Le Pr François Bricaire est infectiologue, ancien chef de service à l’hôpital de la Pitié-Salpêtrière de Paris, et membre de l’Académie nationale de médecine Egora.fr : Une récente étude concernant le nouveau coronavirus indique que 81% des malades présentent des symptômes légers. Selon vous, quelles seraient les conséquences d’une sous-notification des personnes infectées ? Pr François Bricaire : Il y a vraisemblablement beaucoup plus de cas qu’on ne le pense, et les quantifier est extrêmement difficile. La présence de nombreux cas quasiment asymptomatiques a plusieurs conséquences. Premièrement, cela signifie que le risque d’extension épidémique est plus grand. Deuxièmement, la maladie en tant que telle est moins sévère que les médias veulent bien le dire. Et du fait que l’on calcule le taux de mortalité par rapport au nombre de cas exprimés uniquement, rajouter les cas de malades asymptomatiques va logiquement en diminuer la valeur.

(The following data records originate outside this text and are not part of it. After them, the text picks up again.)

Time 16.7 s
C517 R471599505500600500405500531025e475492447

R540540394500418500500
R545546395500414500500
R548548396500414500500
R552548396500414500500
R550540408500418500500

Qui serait en danger face à un risque épidémique plus important ? Ce sont les personnes à risques dans les cas d’infections virales, à savoir les personnes fragilisées. Les facteurs principaux dans le cas du coronavirus actuel sont ceux qu’on observe classiquement lors d’une virose respiratoire : les maladies respiratoires (6,3% de mortalité selon l’étude du Jama du 24 février, NDLR), les maladies cardio-vasculaires (10,5% de mortalité), le diabète (7,3%), l’hypertension (6%), le cancer (5,6%). A ma connaissance, il n’y a pas de facteurs de risque propres uniquement au coronavirus. La mortalité du virus augmente avec l’âge, pour atteindre 14,8% chez les plus de 80 ans. Est-ce une particularité du coronavirus ? Pas à ma connaissance. Les formes graves des infections virales respiratoires sont majoritairement dues, chez les personnes âgées, à des pathogènes opportunistes qui causent des surinfections en profitant de l’affaiblissement par l’infection virale d’un système immunitaire déjà fragilisé. La mortalité est nulle chez les moins de 10 ans. Comment l’expliquez-vous ? C’est étonnant. Les jeunes ont tendance à développer des formes graves de virose respiratoire par surréaction et non surinfection. Il y a deux hypothèses : soit leur système immunitaire n’est pas assez mature pour réagir au virus, soit le système respiratoire des enfants n’a pas de récepteurs au coronavirus. Aucune étude ne permet de conclure pour l’instant.
Chez les femmes enceintes, quel risque prédomine ? Dans les infections virales en général le virus peut directement aggraver la maladie, car la femme enceinte est immunodéprimée à partir de 4 mois de grossesse. Pour l’instant il n’y a pas de preuves de transmission du virus au fœtus. Comment sont traités les malades du coronavirus dans votre ancien service de la Salpêtrière ? Premièrement, il y a un traitement purement symptomatique : calmer les douleurs, donner de l’oxygène en cas de détresse respiratoire, puis passer en réanimation si besoin. Deuxièmement il y a des essais de traitements antiviraux, déjà commercialisés pour d’autres viroses et non-spécifiques. Ils sont administrés aux patients présentant des formes sévères. Pour l’instant, tout le monde s’accorde à dire qu’on ne dispose pas de données suffisantes pour conclure sur l’efficacité de ces traitements. Comment voyez-vous l’évolution de l’épidémie de Covid-19 en France ? Je pense que le virus va se diffuser "gentiment" pour aboutir à une épidémie comparable à une virose saisonnière. De nombreuses personnes sont d’accord avec moi sans pour autant l’exprimer dans les médias. En France l’épidémie sera probablement comparable à une épidémie de grippe. Personne n’en parle mais la grippe saisonnière, en phase de décroissance complète, a encore tué 55 personnes la semaine dernière malgré une année très modeste. Comme pour la grippe, l’épidémie de Covid-19 causera majoritairement des formes bénignes avec une guérison rapide, et quelques formes sévères avec un tout petit pourcentage de décès.
Pour vous, le déclenchement du stade 3 de l’épidémie de Covid-19 est-il certain ? Je suis plutôt convaincu qu’on s’y achemine dans les prochains jours. Cependant, il faut raison garder. En stade 3, il est normal de prendre des mesures pour prendre en charge au mieux les personnes fragiles et limiter l’expansion du virus. Mais quand on rentre dans des restrictions majeures, par exemple concernant les rassemblements, c’est un peu excessif. Cela nuit à l’économie, pour un gain de santé modeste. La peur de l’épidémie devient plus grave que la maladie elle-même.